Diretor financeiro da CBF critica MP do futebol: 'Pode levar à falência'
Por Ulisses Gama
Foto: Reprodução/Sportv
Durante entrevista ao canal por assinatura Sportv na tarde desta quarta-feira (15), o diretor financeiro da Confederação Brasileira de Futebol (CBF), Rogério Caboclo, fez críticas à MP do futebol, proposta pelo governo federal. De acordo com o dirigente, o texto da medida provisória é prejudicial ao futuro do futebol brasileiro.

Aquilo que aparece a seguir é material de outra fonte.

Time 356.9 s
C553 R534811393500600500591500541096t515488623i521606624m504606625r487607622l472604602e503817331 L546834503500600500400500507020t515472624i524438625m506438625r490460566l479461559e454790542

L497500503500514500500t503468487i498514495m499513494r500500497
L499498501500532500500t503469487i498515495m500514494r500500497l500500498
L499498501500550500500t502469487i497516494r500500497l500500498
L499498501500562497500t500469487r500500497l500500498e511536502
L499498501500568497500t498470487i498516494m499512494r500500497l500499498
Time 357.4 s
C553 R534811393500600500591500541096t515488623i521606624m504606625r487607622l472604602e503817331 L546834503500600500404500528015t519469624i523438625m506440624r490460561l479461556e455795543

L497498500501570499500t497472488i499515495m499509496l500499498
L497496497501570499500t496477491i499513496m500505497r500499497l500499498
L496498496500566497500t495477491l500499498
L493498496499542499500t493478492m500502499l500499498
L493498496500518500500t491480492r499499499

"Diria que o futebol brasileiro, formado por clubes, federações e CBF, entendem que a medida provisória, do jeito que foi constituída, é inexequível. É algo que ao invés de facilitar, melhorar, aprimorar e salvar financeiramente o futebol brasileiro, pode levá-lo à falência em prazo curto", afirmou.
O artigo, que prevê o refinanciamento das dívidas dos clubes em troca de transparência na gestão financeira, não são bem vistos por Caboclo. "A medida provisória, na verdade, é um ato separatista. Ela promove cisão da unidade do futebol brasileiro, condenando os clubes que venham a aderir à MP, buscando parcelamento dos seus débitos. Condená-los na participação das competições oficiais para as quais eles estão qualificados. Isso porque estabelece que, uma vez que esses clubes façam a adesão ao parcelamento, a eles vai ser exigido, para que continuem jogando as competições, que uma série de mudanças estatutárias e regulamentares sejam implementadas por decisão de órgãos colegiados compostos por outros clubes, alguns não aderentes e adversários, pelas federações, pela CBF e pelos organismos internacionais do futebol, caso da Conmebol e da Fifa, uma vez que a medida provisória não é limitada ao mercado nacional."
A Comissão Especial que irá analisar a medida provisória será instalada na próxima quarta-feira (22).